Re: [RFC][PATCH] sched,livepatch: Untangle cond_resched() and live-patching

From: Miroslav Benes
Date: Wed Mar 26 2025 - 10:38:12 EST


Hi,

On Wed, 26 Mar 2025, Peter Zijlstra wrote:

> On Wed, Mar 26, 2025 at 10:49:10AM +0100, Petr Mladek wrote:
> > On Mon 2025-03-24 14:49:09, Peter Zijlstra wrote:
> > >
> > > With the goal of deprecating / removing VOLUNTARY preempt, live-patch
> > > needs to stop relying on cond_resched() to make forward progress.
> > >
> > > Instead, rely on schedule() with TASK_FREEZABLE set.
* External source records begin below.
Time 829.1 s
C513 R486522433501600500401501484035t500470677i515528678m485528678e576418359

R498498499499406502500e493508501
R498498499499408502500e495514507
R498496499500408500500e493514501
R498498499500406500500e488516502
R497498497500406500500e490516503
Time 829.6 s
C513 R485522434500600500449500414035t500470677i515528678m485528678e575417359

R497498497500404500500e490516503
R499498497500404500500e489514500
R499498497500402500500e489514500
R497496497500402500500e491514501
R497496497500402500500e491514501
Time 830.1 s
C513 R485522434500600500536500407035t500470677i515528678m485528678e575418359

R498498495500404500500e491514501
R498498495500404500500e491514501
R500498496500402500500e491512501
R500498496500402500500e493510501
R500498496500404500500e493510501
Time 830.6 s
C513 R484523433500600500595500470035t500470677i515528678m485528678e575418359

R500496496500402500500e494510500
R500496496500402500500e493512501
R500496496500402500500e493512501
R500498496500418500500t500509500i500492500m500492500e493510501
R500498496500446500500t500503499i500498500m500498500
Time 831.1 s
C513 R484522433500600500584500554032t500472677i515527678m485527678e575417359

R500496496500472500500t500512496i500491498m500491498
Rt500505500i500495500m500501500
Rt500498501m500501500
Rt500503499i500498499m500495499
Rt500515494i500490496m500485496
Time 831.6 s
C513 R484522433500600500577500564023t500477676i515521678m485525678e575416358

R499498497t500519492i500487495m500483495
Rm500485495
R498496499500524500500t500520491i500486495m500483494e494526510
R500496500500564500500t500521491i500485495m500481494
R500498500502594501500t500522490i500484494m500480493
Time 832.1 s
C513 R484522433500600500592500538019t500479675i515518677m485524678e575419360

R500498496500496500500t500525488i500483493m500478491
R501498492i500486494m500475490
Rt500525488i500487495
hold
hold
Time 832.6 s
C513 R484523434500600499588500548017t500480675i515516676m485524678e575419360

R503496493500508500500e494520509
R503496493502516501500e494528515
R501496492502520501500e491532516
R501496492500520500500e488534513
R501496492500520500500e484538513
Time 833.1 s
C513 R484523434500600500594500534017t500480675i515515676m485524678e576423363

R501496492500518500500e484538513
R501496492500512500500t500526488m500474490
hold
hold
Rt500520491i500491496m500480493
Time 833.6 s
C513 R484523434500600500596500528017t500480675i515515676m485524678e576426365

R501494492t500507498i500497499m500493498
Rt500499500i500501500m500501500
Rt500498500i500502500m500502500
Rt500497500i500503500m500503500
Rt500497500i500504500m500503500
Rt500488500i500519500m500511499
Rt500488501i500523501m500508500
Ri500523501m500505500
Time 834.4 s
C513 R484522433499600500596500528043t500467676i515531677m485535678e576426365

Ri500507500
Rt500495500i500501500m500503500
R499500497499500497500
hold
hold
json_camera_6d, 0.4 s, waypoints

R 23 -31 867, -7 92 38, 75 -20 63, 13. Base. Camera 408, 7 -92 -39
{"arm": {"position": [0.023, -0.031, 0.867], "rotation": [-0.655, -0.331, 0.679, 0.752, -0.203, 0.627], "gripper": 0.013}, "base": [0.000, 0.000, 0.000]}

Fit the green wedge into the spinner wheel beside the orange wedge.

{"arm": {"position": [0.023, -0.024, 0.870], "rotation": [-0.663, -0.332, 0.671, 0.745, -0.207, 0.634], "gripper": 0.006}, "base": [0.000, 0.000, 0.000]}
Just like
> > > live-patching, the freezer needs to be able to stop tasks in a safe /
> > > known state.
> >
> > > Compile tested only.
> > >
> > > Signed-off-by: Peter Zijlstra (Intel) <peterz@xxxxxxxxxxxxx>
> > > ---
> > > include/linux/livepatch_sched.h | 15 +++++--------
> > > include/linux/sched.h | 6 -----
> > > kernel/livepatch/transition.c | 30 ++++++-------------------
> > > kernel/sched/core.c | 50 +++++++----------------------------------
> > > 4 files changed, 21 insertions(+), 80 deletions(-)
> > >
> > > diff --git a/include/linux/livepatch_sched.h b/include/linux/livepatch_sched.h
> > > index 013794fb5da0..7e8171226dd7 100644
> > > --- a/include/linux/livepatch_sched.h
> > > +++ b/include/linux/livepatch_sched.h
> > > @@ -3,27 +3,24 @@
> > > #define _LINUX_LIVEPATCH_SCHED_H_
> > >
> > > #include <linux/jump_label.h>
> > > -#include <linux/static_call_types.h>
> > > +#include <linux/sched.h>
> > > +
> > >
> > > #ifdef CONFIG_LIVEPATCH
> > >
> > > void __klp_sched_try_switch(void);
> > >
> > > -#if !defined(CONFIG_PREEMPT_DYNAMIC) || !defined(CONFIG_HAVE_PREEMPT_DYNAMIC_CALL)
> > > -
> > > DECLARE_STATIC_KEY_FALSE(klp_sched_try_switch_key);
> > >
> > > -static __always_inline void klp_sched_try_switch(void)
> > > +static __always_inline void klp_sched_try_switch(struct task_struct *curr)
> > > {
> > > - if (static_branch_unlikely(&klp_sched_try_switch_key))
> > > + if (static_branch_unlikely(&klp_sched_try_switch_key) &&
> > > + READ_ONCE(curr->__state) & TASK_FREEZABLE)
> > > __klp_sched_try_switch();
> > > }
> >
> > Do we really need to check the TASK_FREEZABLE state, please?
> >
> > My understanding is that TASK_FREEZABLE is set when kernel kthreads go into
> > a "freezable" sleep, e.g. wait_event_freezable().
>
> Right.
>
> > But __klp_sched_try_switch() should be safe when the task is not
> > running and the stack is reliable. IMHO, it should be safe anytime
> > it is being scheduled out.
>
> So for the reasons you touched upon in the next paragraph, FREEZABLE
> seemed like a more suitable location.
>
> > Note that wait_event_freezable() is a good location. It is usually called in
> > the main loop of the kthread where the stack is small. So that the chance
> > that it is not running a livepatched function is higher than on
> > another random schedulable location.
>
> Right, it is the natural quiescent state of the kthread, it holds no
> resources.
>
> > But we actually wanted to have it in cond_resched() because
> > it might take a long time to reach the main loop, and sleep there.
>
> Well, cond_resched() is going to get deleted, so we need to find
> something else. And I was thinking that the suspend people want
> reasonable timeliness too -- you don't want your laptop to continue
> running for many seconds after you close the lid and stuff it in your
> bag, now do you.
>
> So per that reasoning I figured FREEZABLE should be good enough.
>
> Sharing the pain with suspend can only lead to improving both -- faster
> patching progress leads to faster suspend and vice-versa.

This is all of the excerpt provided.